Ass Kicking Presidential Portraits Get The Job DoneBy: Richard Stalker - July 3, 2012
Everyone in the United States knows that one of the reasons we have become one of the most powerful nations to inhabit the earth in all of history is because we have fantastic presidential leaders. What is not known was why exactly they are badass leaders. Was it because they were awesome diplomats? Or maybe because they bartered peace between 2 warring countries. No, it was because they kicked ass and took names.
Jason Heuser is an American artist from San Francisco who decided to put his patriotism and love for history into these amazing prints. He decided to show the true history of some of our most beloved Presidents. All of this artwork is also available to buy on his Etsy page for around $25. Check out his Deviant Art page too for more great awesomeness.

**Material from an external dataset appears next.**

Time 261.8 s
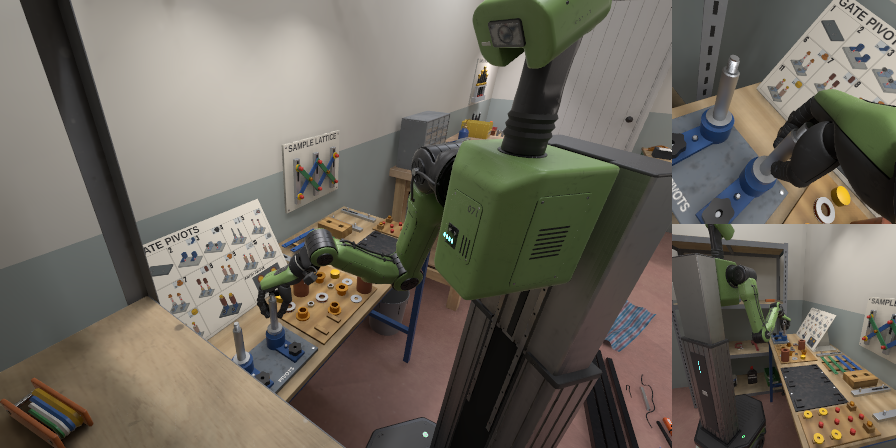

You know, I do a lot of these types of posts, but I cannot remember one that I have been more excited to do. I was nearly giddy while writing this up. From Kennedy’s robot unicorn on the moon, to Reagan’s uzi that says Gipper on the side, I was laughing the entire time I wrote this. I really hope Jason is able to do more of these pieces. Oh, and I also threw in a print of how Ben Franklin really discovered electricity….he took it from Zues’ cold dead hands.
“‘Mr. Gorbachev, I tore down that wall!’ The famous speech President Ronald Reagan gave after he destroyed the Berlin wall. He rode he most trusty steed into battle…a raptor which he had the CIA clone for such an occasion. Practice Reaganomics today and buy this print to show your love for ‘merica!”
“George Washington was known for many things…being a great general, having wooden dentures (okay they weren’t really wooden, cutting down the cherry tree, and being nicknamed the ‘Destroyer of Villages.’ But what many don’t know is he was an avid zombie hunter. This is a picture of one of his many adventures out into the night to give some ‘Liberty and Justice to all.'”
“If history could only be this awesome, Abe Lincoln riding the worlds most awesome bear, the Grizzly. He’s also carrying the worlds most awesome gun the M16. Enjoy this piece of historic and accurate work.”
“In 1963 after the alleged JFK assassination, John F. Kennedy was sent the moon to be the first man to walk on the moon. This was kept secret to us, and we were made to believe he was assassinated on November 22nd, 1963. Upon arrival his mission was to clear the moon of any alien life to make future moon landings easy and safe. He lived on the moon for 26 years hunting and slaying aliens until NASA lost communication….his death has still not been confirmed however and many believe hes still murdering aliens today.”
“He’s one of America’s most bad-ass presidents….Teddy Roosevelt. Not only did Teddy Roosevelt give a speech with a bullet in his chest, but what many people don’t know is he slaughtered many bigfoot in his time…this is a picture of one of those events.”
“Thomas Jefferson was never much of a warrior history tells us, but yet again history is wrong. This is an image of one of the many attempts by Jefferson to battle all the manliest animals on earth while trying to teach them the ways of America.”
“FDR, arguable one of the best presidents of all time. Known for his program “The New Deal” and other such accomplishments, what is not not known is his many victories in battle against many different types of enemies. FDR possessed great power and technology as can be seen from his transforming wheel chair in which he slayed many foes.”
“In the year 2055 the world was invaded, humanity sat on the brink of destruction the world governments united and sent agents back in time to get the best general we’d ever known…Andrew Jackson and throughout his life he did a lot of cool shit, dueled people…a lot which is how he ended up with a musket ball in his chest pretty much exactly like Tony Stark. Went to war, gambled, etc, etc . This is a war portrait as he stands victorious in yet another battle.”
“In 1752 before Ben Franklin invented pizza, Gameboy, the iPad2 or Mexican food, he was contemplating how to conquer electricity. Being the genius he was he decided go get it at its source, this being Zeus. Strapping himself to a kite, and equipping some homemade lightning claws he ascended through the clouds and into the realm of the Gods to battle it out with Zeus. This is a painting capturing the exact moment the battle started.”